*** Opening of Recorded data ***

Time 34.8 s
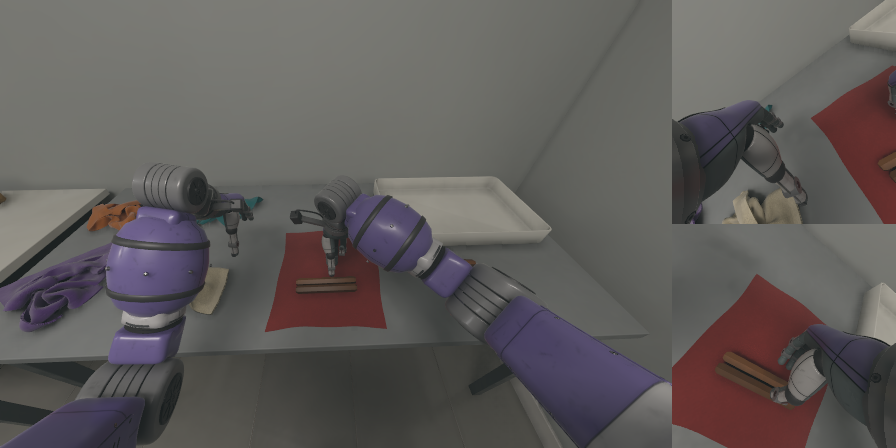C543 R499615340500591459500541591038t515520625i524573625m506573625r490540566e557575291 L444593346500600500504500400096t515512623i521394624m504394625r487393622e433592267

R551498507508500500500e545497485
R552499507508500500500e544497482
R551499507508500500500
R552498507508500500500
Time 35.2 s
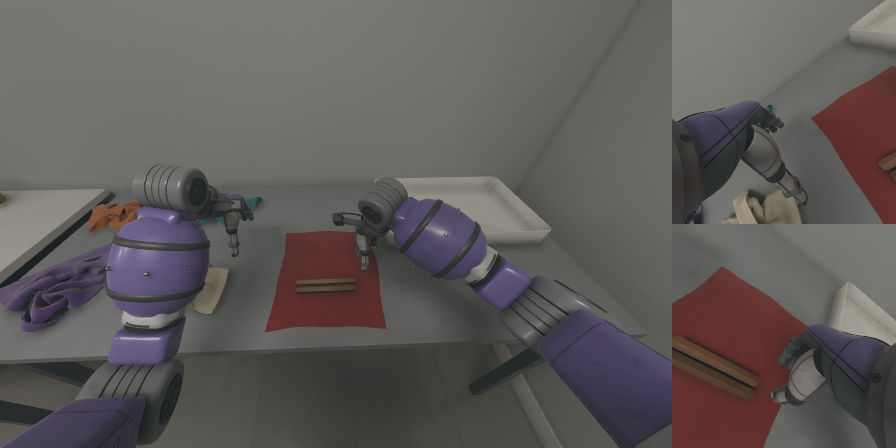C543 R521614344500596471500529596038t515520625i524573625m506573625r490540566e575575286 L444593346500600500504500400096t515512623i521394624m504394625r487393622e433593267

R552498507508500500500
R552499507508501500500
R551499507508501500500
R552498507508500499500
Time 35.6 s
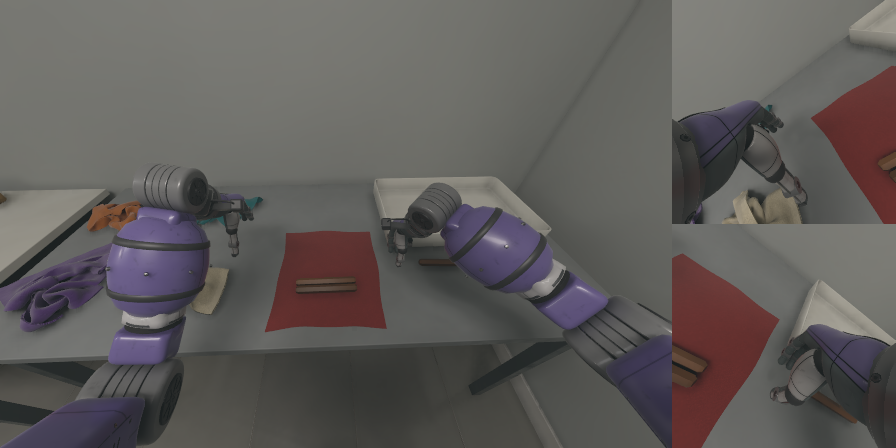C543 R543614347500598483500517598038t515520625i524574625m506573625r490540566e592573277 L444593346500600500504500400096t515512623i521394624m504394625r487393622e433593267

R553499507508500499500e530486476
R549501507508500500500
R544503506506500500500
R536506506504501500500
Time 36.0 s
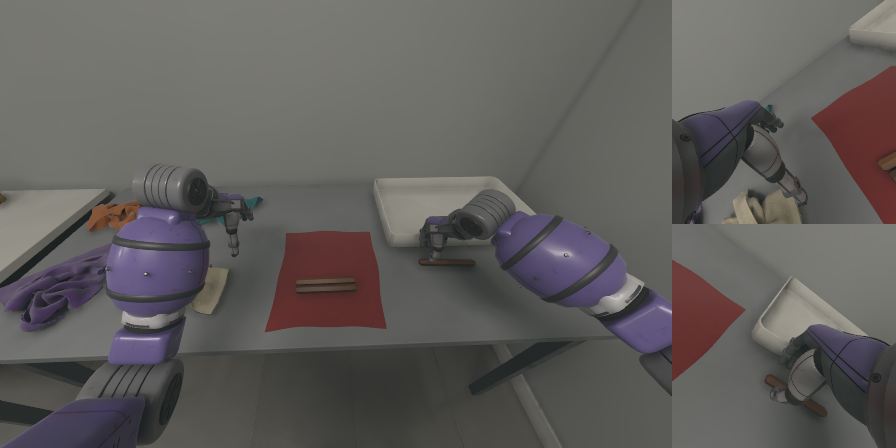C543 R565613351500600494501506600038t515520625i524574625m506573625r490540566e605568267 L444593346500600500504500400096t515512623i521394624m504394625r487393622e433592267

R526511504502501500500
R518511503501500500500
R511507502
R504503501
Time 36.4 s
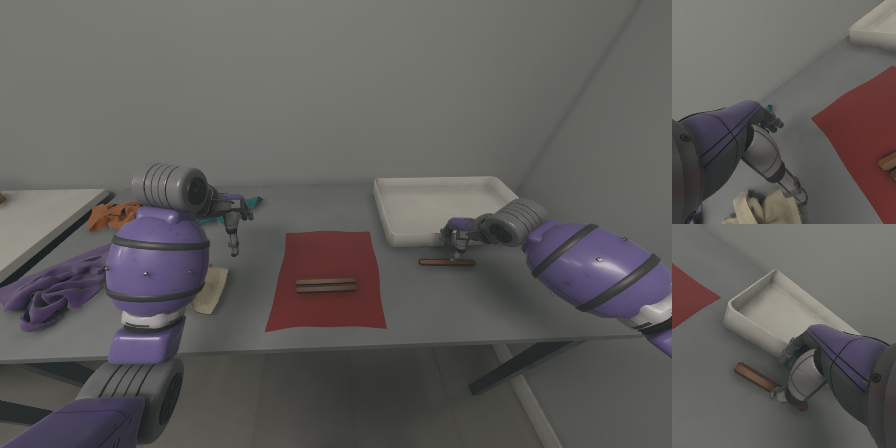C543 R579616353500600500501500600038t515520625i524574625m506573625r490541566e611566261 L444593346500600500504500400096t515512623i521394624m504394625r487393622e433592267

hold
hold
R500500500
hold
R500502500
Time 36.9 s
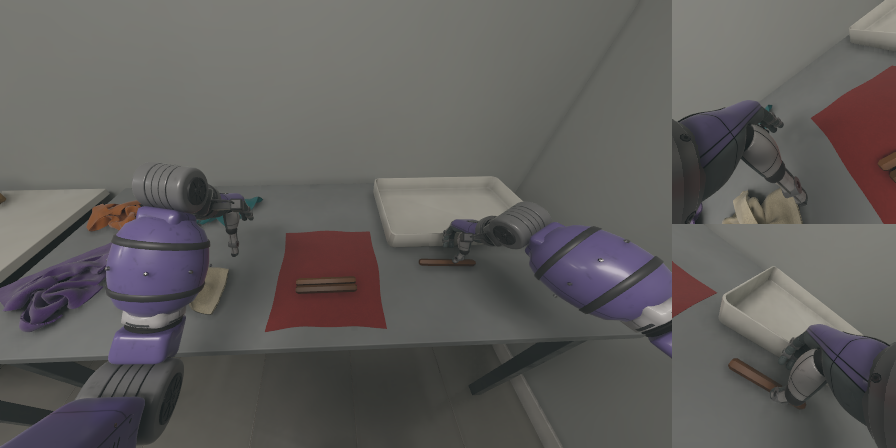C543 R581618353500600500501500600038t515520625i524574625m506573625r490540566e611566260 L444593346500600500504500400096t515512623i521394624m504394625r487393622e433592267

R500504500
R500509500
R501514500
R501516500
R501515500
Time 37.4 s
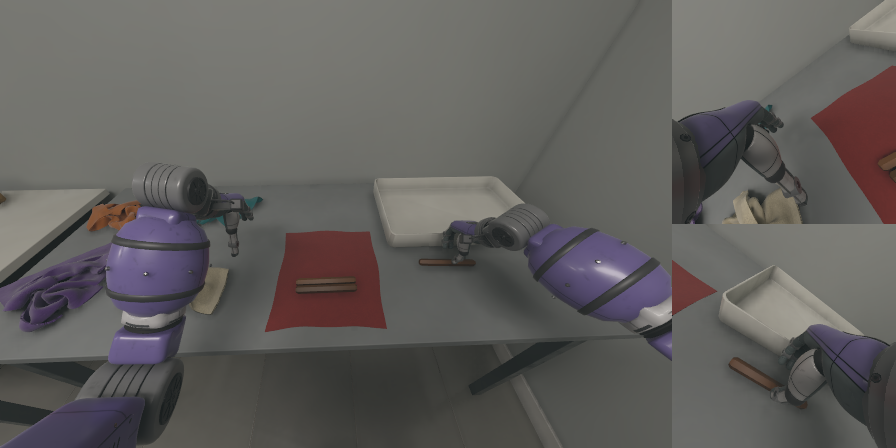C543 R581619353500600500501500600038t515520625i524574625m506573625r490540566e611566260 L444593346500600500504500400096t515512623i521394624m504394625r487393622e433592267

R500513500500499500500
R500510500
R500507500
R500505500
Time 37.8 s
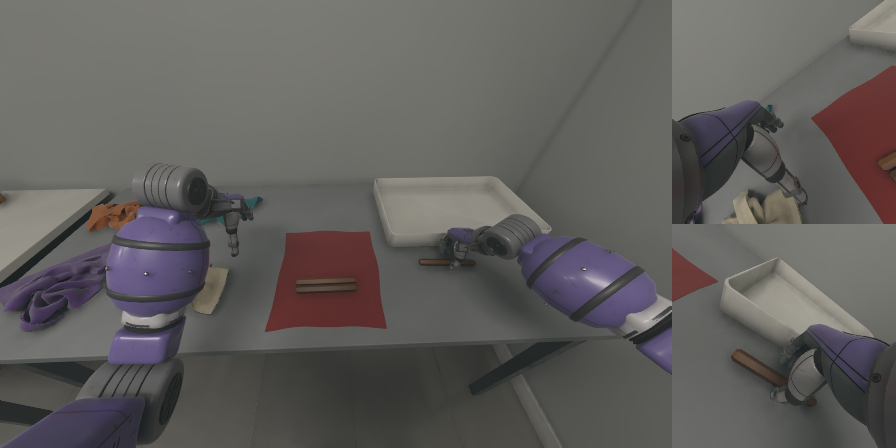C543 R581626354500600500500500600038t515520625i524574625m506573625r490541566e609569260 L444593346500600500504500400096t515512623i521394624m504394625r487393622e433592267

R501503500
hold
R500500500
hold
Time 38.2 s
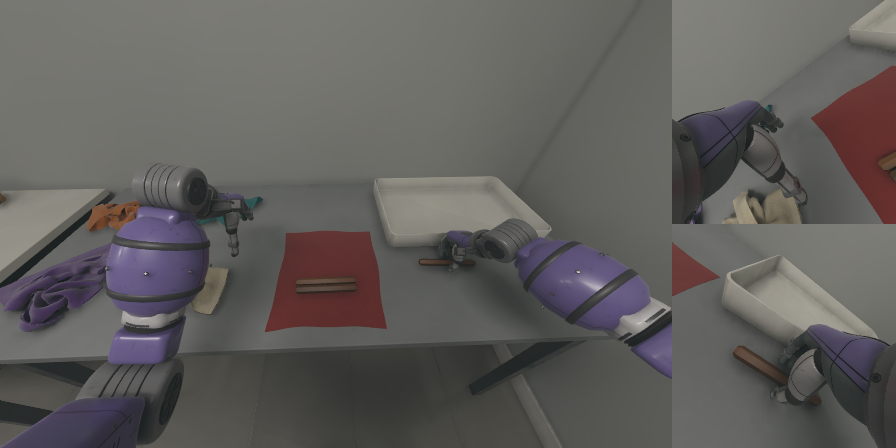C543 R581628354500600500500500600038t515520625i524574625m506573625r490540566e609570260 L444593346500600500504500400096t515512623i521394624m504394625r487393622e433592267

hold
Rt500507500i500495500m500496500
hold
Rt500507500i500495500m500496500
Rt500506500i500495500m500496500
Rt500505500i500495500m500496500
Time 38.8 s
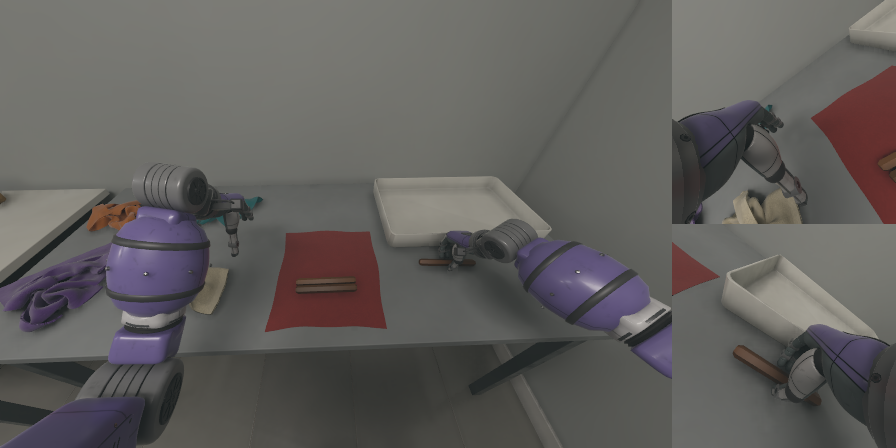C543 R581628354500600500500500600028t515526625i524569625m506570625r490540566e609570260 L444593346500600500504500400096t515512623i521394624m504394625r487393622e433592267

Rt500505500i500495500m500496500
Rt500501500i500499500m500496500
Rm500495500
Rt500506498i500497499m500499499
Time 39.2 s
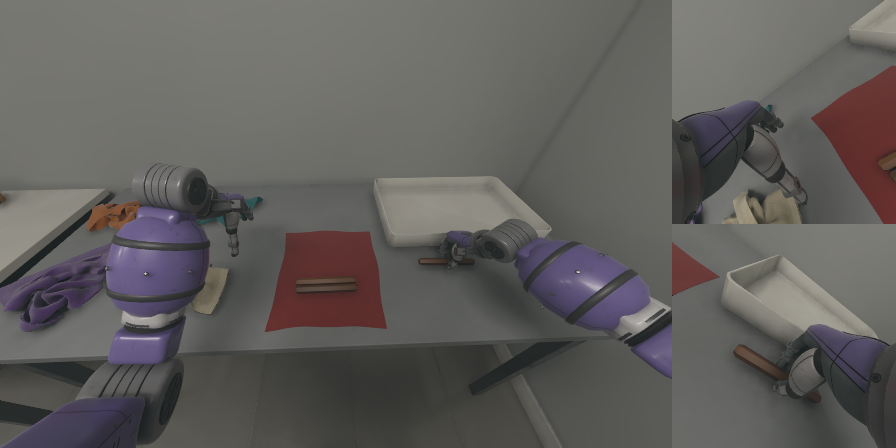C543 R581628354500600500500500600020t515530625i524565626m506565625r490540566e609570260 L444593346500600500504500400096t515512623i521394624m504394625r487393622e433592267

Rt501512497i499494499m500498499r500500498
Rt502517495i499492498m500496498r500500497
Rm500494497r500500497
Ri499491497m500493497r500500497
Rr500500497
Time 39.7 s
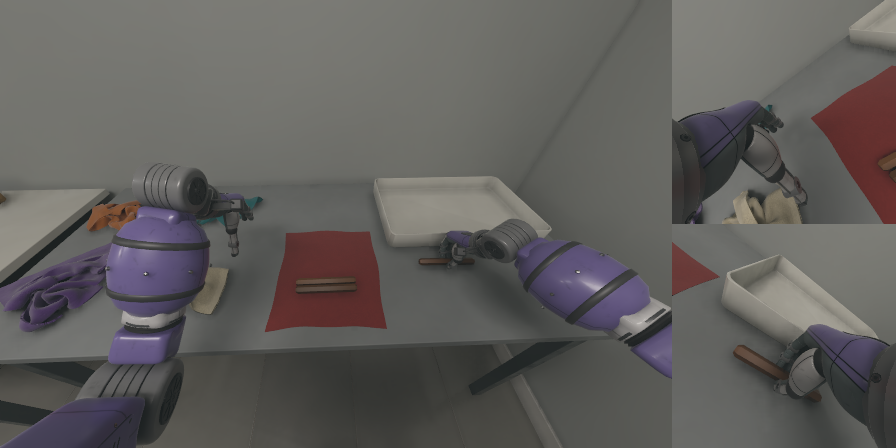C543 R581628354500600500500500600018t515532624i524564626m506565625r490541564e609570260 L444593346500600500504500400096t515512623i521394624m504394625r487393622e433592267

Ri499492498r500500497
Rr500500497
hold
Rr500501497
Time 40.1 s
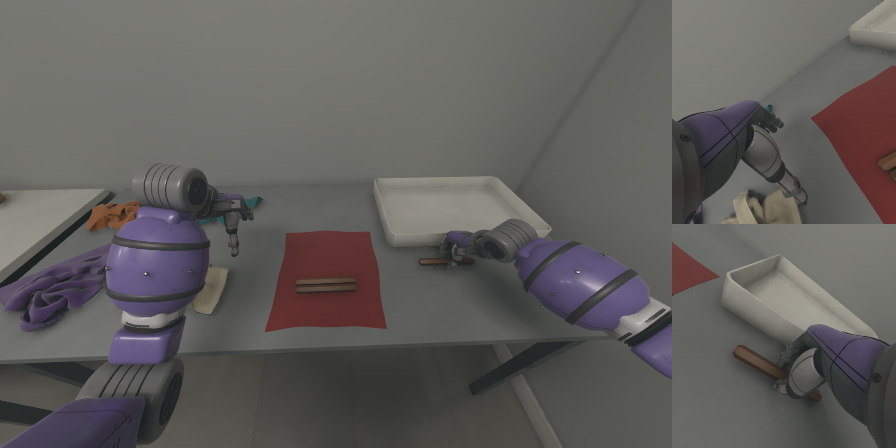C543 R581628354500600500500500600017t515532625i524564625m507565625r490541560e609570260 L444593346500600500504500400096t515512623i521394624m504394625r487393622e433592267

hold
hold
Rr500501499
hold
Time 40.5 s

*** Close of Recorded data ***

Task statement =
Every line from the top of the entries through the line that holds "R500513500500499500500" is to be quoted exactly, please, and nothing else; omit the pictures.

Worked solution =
Time 34.8 s
C543 R499615340500591459500541591038t515520625i524573625m506573625r490540566e557575291 L444593346500600500504500400096t515512623i521394624m504394625r487393622e433592267

R551498507508500500500e545497485
R552499507508500500500e544497482
R551499507508500500500
R552498507508500500500
Time 35.2 s
C543 R521614344500596471500529596038t515520625i524573625m506573625r490540566e575575286 L444593346500600500504500400096t515512623i521394624m504394625r487393622e433593267

R552498507508500500500
R552499507508501500500
R551499507508501500500
R552498507508500499500
Time 35.6 s
C543 R543614347500598483500517598038t515520625i524574625m506573625r490540566e592573277 L444593346500600500504500400096t515512623i521394624m504394625r487393622e433593267

R553499507508500499500e530486476
R549501507508500500500
R544503506506500500500
R536506506504501500500
Time 36.0 s
C543 R565613351500600494501506600038t515520625i524574625m506573625r490540566e605568267 L444593346500600500504500400096t515512623i521394624m504394625r487393622e433592267

R526511504502501500500
R518511503501500500500
R511507502
R504503501
Time 36.4 s
C543 R579616353500600500501500600038t515520625i524574625m506573625r490541566e611566261 L444593346500600500504500400096t515512623i521394624m504394625r487393622e433592267

hold
hold
R500500500
hold
R500502500
Time 36.9 s
C543 R581618353500600500501500600038t515520625i524574625m506573625r490540566e611566260 L444593346500600500504500400096t515512623i521394624m504394625r487393622e433592267

R500504500
R500509500
R501514500
R501516500
R501515500
Time 37.4 s
C543 R581619353500600500501500600038t515520625i524574625m506573625r490540566e611566260 L444593346500600500504500400096t515512623i521394624m504394625r487393622e433592267

R500513500500499500500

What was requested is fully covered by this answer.